Si les jeunes étaient bien dans leur peau et avaient le sentiment de pouvoir réaliser leurs rêves, je suis sûre que leurs activités quotidiennes changeraient du tout au tout. je crois fermement qu'un environnement stimulant les amènerait à rejeter les influences et les comportements néfastes. Si nous voulons mettre fin à la violence, proposons-leur des options constructives, créatrices et enrichissantes. Nos enfants ne méritent pas moins.

L'aide aux victimes

Le mal dont souffrent en silence les filles et les femmes qui ont été violées ou agressées exige notre attention immédiate. Il faut rompre le silence. Il faut mettre sur pied des systèmes de soutien : refuges, centres d'aide aux victimes de viol, services de counseling et cliniques. Elles ont besoin du soutien de leur famille et des pouvoirs publics. Elles ont besoin de thérapeutes capables de traiter la névrose post-traumatique. Elles ont besoin d'une société compatissante qui accorde la priorité voulue à leur sécurité, à leur dignité et à leur réadaptation. Il faut que les lois soient modifiées et rigoureusement appliquées par un système judiciaire qui se comporte décemment face à la violence.

On ne saurait trop insister sur l'urgence de doter les différentes communautés de services de counseling et de programmes de thérapie. Ces programmes doivent être de qualité et viser le long terme, car l'enfant qui a étéviolée ou victime de sévices peut être marquée pour la vie. Comme le disaient des femmes autochtones : «La violence sexuelle est une réalité et un enfer qu'on n'a plus le droit d'ignorer [...] Nous réagissons toutes avec douleur et colère [...] quand la vie d'une enfant est détruite à jamais7.» Beaucoup de femmes autochtones commettent des actes violents, sombrent dans l'alcoolisme et se retrouvent incarcérées; c'est là une indication qu'elles souffrent de névrose post-traumatique.

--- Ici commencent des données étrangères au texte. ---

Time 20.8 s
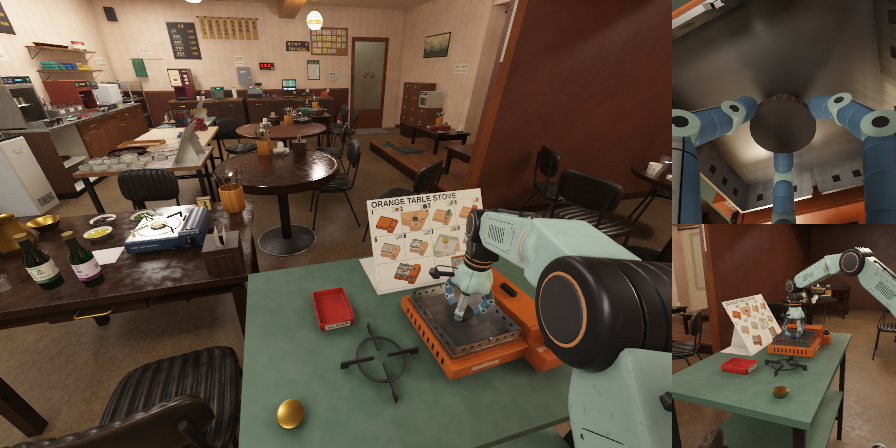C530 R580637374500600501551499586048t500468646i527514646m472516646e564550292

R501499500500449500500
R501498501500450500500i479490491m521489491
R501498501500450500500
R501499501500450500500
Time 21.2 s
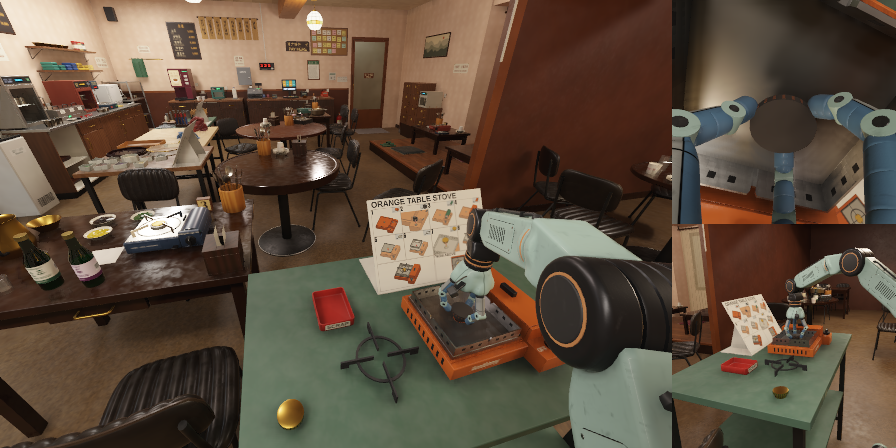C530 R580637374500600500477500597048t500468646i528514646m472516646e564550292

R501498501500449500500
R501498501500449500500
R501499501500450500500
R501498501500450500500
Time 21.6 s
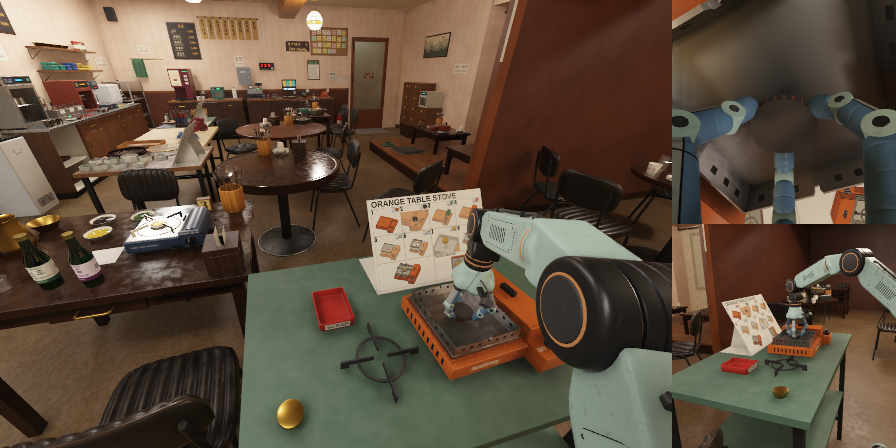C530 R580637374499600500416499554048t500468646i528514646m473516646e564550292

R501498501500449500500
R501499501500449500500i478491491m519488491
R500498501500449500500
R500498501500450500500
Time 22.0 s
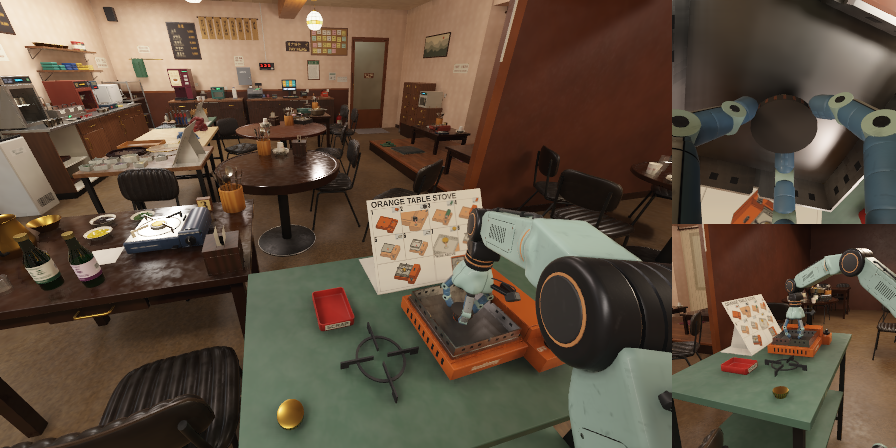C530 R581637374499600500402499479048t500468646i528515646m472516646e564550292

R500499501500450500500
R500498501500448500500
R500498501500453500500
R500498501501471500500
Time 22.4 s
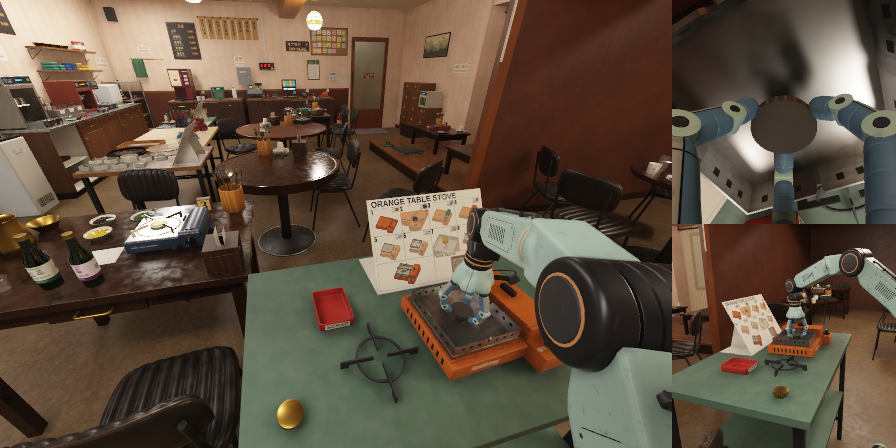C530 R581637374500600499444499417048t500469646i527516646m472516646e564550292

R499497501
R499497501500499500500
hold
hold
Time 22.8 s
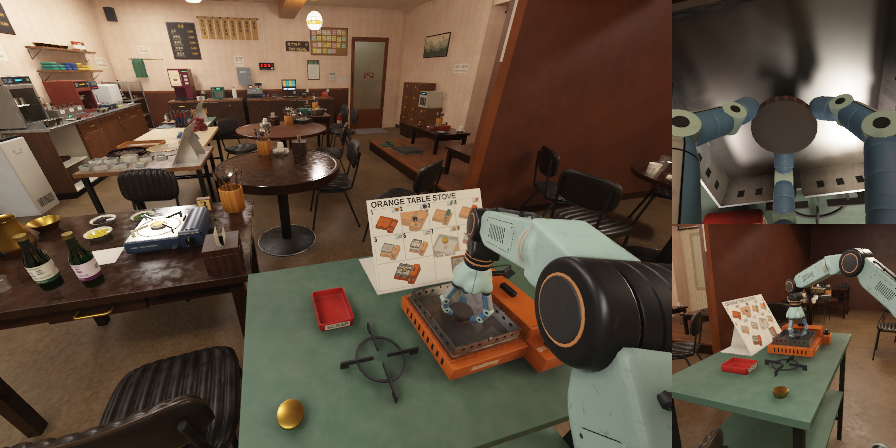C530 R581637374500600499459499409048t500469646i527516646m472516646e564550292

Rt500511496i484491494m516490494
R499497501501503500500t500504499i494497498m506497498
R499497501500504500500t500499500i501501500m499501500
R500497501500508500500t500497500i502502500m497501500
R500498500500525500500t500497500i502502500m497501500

Des études ont montré que les femmes autochtones des régions rurales vont s'établir en milieu urbain pour échapper à des problèmes familiaux ou communautaires. Rappelons que la plupart des collectivités autochtones sont petites, ce qui rend la situation encore plus difficile pour les victimes. L'apathie et le manque de leadership ou de soutien familial ont pour effet de chasser les victimes de leur collectivité. Or, rien de cela n'a sa raison d'être. Personne ne devrait être obligé de quitter son foyer pour se sentir en sécurité!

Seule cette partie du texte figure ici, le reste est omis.